Ülke olarak takım oyunu kurmakta zorlanıyoruz ve bir türlü kader maçı bilincini yüklenemiyoruz. Takım oyunu oynayamamaktan öte, birbirimizin ayağını çelmelemek gibi davranışlarımız var. Benim, ayağımıza kurşun sıkmak diye tanımladığım şeyler oluyor.
Benim "Türkiye'ye karşı Türkiye" diye nitelediğim şeyler oluyor. Şu günlerde yaşananlara bakınız. Ülkenin tüm kurumları birbirine karşı mevzilenmiş bir görüntü arz ediyor. İşin ilginç yanı tüm bunlarda, toplum iradesine karşı bir kuşku yön veriyor. "Bu millet bir yerlerde aldatılır, yanlış yapar, onun yanlışa yönelmesini önlemek için setler oluşturmak lazım." İşte bu duygu, her şeyden önce milletle kurumlar arasında bir "takım oyunu"nun önünü kesiyor. Sonra millet reyine bağlı kurumlarla, ona set olsun diye oluşturulan kurumlar arasında yol kesme eylemi gelişiyor. Ve orada esen fırtına tüm toplumu savuruyor. Toplum olarak bir büyük tırmanış için el ele verilemiyor. Enerji boşa akıyor. Sonra da pişmanlıklara, geri kalmışlığa yakılan ağıtlara geliniyor. Portekiz maçı sonrasındaki duygular...

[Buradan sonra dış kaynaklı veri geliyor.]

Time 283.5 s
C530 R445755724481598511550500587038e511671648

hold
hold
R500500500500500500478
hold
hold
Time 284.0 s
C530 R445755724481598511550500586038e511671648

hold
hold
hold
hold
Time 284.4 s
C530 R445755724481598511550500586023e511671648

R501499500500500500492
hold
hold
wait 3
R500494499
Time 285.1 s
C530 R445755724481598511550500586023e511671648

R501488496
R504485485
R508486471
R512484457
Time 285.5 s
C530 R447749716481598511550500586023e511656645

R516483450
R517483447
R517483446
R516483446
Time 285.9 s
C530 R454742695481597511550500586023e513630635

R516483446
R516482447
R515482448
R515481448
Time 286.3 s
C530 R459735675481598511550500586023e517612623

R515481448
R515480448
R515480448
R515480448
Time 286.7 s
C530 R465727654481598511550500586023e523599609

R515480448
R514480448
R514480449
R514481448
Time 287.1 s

Enflasyon yeniden tırmanırken, sınavlarda çocuklarımızın on binlercesi sıfır çekerken, Tuzla'da işçiler iş kazasında can verirken, eğitim görmüş veya görmemiş gençler işsizlikten kıvranırken, yolsuzluk dosyaları bir türlü tükenmezken... darbe gelirken, yargı siyasallaşırken, yani tuz kokarken... İnanıyorum ki, bizde bir cevher var. Bir zamanlar biz de millet hem nasıl milletmişiz. Gelmişiz dünyaya insanlık nedir öğretmişiz... İş bu... İçimizdeki cevheri ortaya çıkarmak...
Son 15 dakikaya kalmadan, "Her şeyi kaybetmek üzereyiz" tedirginliğine düşmeden ve yürekler ağızlara gelmeden... bilmem anlatabildim mi? (Burç FM'de haftanın 5 günü akşam saat 19.10, sabah 08.30'da yorum yapıyorum. Bu yazı Pazartesi günü Burç'ta yayınlanan yorumdur. Onu sizlerle paylaşmak istedim.)